One aspect of the perennial “I wish I was a farmer 300 years ago instead of having to answer emails” “no you don’t, that shit sucks” discourse that doesn’t get talked about quite so often is that half the fantasy isn’t about not having problems and stressors, it’s the fantasy of knowing how to deal with those problems and stressors.
Life comes at us fast now—and it came at us just as fast then, to be perfectly candid. But, for the most part crises in the past seem to us to be understandable, to be precedented. I’m sick. That plant isn’t growing enough. Taxes are too high. The sea peoples are raiding us. All bad, all far far worse than emails. But they were established, or rather, in hindsight they look established.
Surely, we imagine, a farmer in 1700 would look at [whatever problem is happening to them] and remember grandpapa talking about when [exactly this problem] happened to him and what he did about it, and from that, surely our 1700s farmer would know how to fix it! Which is much better than me, staring at my emails about [some unprecedented crazy modern bullshit] and not knowing how to respond!

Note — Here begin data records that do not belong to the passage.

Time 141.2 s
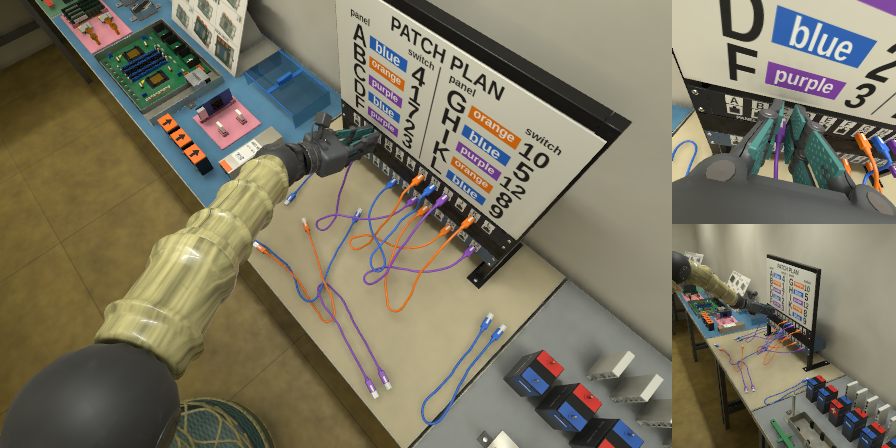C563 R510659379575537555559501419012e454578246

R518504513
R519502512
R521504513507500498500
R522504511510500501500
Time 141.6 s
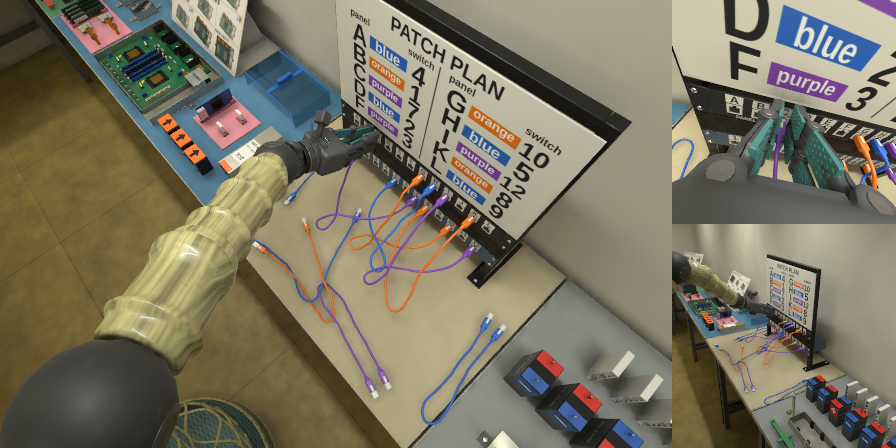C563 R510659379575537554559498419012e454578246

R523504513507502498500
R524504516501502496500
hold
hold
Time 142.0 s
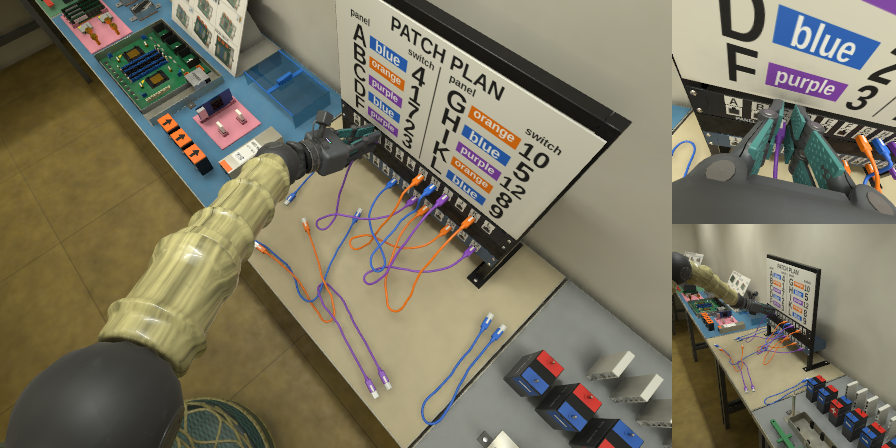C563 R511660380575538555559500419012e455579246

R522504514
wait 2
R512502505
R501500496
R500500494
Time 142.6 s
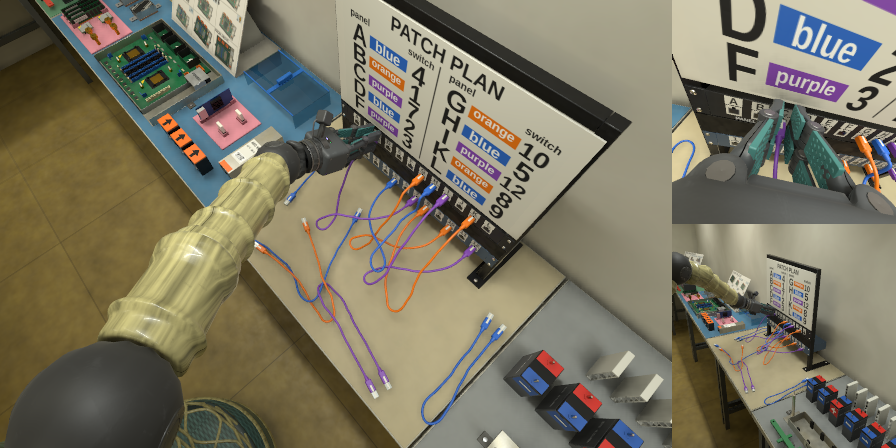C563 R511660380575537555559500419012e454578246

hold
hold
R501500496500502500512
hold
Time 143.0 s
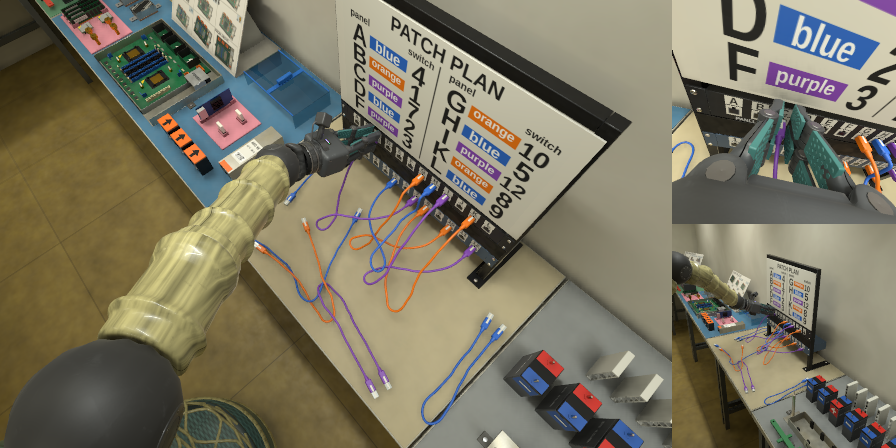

This is of course just as much a fiction “everything was easy for subsistence farmers” thing, but unlike that one, basic historical fact isn’t enough to dispel it, partly because I’m sure that in the past as now there were plenty of people who did know what they were doing, (or at least were confident in whatever ridiculous answer they came up with) and partly because it’s much harder to know “how stressed each individual was about the crop failure” vs. “they starved or didn’t starve”
Basically, we’d do better if we engaged with this side of those fantasies as well, acknowledging the very legitimate place it comes from, instead of just debunking the easily disproven blatantly counterfactual side and acting like anyone who engages with such an attractive fantasy is de facto ignorant of historical realities.